It's worth noting that when the linked list is very long, the query efficiency O(n) is poor. In this case, the list can be converted to an "AVL tree" or "Red-Black tree" to optimize the time complexity of the query operation to O(\log n).

6.2.2 Open addressing

Open addressing does not introduce additional data structures but instead handles hash collisions through "multiple probing". The probing methods mainly include linear probing, quadratic probing, and double hashing.

Let's use linear probing as an example to introduce the mechanism of open addressing hash tables.

1. Linear probing

Linear probing uses a fixed-step linear search for probing, differing from ordinary hash tables.

Inserting Elements: Calculate the bucket index using the hash function. If the bucket already contains an element, linearly traverse forward from the conflict position (usually with a step size of 1) until an empty bucket is found, then insert the element.
Searching for Elements: If a hash collision is encountered, use the same step size to linearly traverse forward until the corresponding element is found and return value; if an empty bucket is encountered, it means the target element is not in the hash table, so return None.

Figure 6-6 shows the distribution of key-value pairs in an open addressing (linear probing) hash table. According to this hash function, keys with the same last two digits will be mapped to the same bucket. Through linear probing, they are stored sequentially in that bucket and the buckets below it.

{ class="animation-figure" }

Figure 6-6 Distribution of key-value pairs in open addressing (linear probing) hash table

However, linear probing is prone to create "clustering". Specifically, the longer the continuously occupied positions in the array, the greater the probability of hash collisions occurring in these continuous positions, further promoting the growth of clustering at that position, forming a vicious cycle, and ultimately leading to degraded efficiency of insertion, deletion, query, and update operations.

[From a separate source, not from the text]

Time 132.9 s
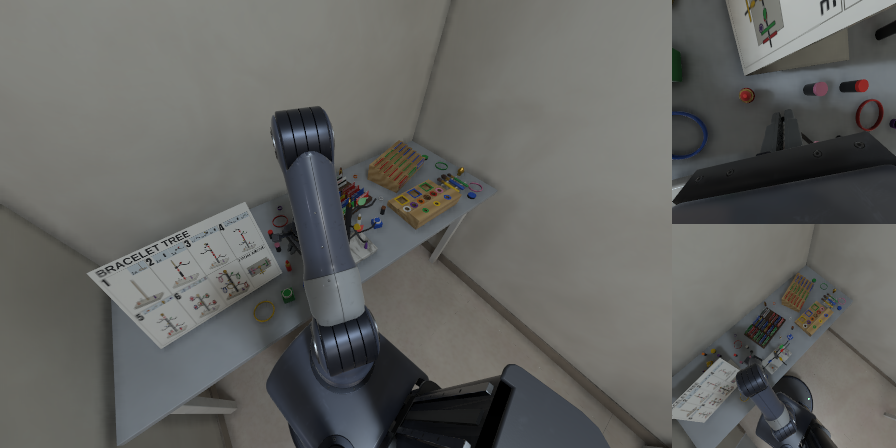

It's important to note that we cannot directly delete elements in an open addressing hash table. Deleting an element creates an empty bucket None in the array. When searching for elements, if linear probing encounters this empty bucket, it will return, making the elements below this bucket inaccessible. The program may incorrectly assume these elements do not exist, as shown in Figure 6-7.

{ class="animation-figure" }

Figure 6-7 Query issues caused by deletion in open addressing

To solve this problem, we can adopt the lazy deletion mechanism: instead of directly removing elements from the hash table, use a constant TOMBSTONE to mark the bucket. In this mechanism, both None and TOMBSTONE represent empty buckets and can hold key-value pairs. However, when linear probing encounters TOMBSTONE, it should continue traversing since there may still be key-value pairs below it.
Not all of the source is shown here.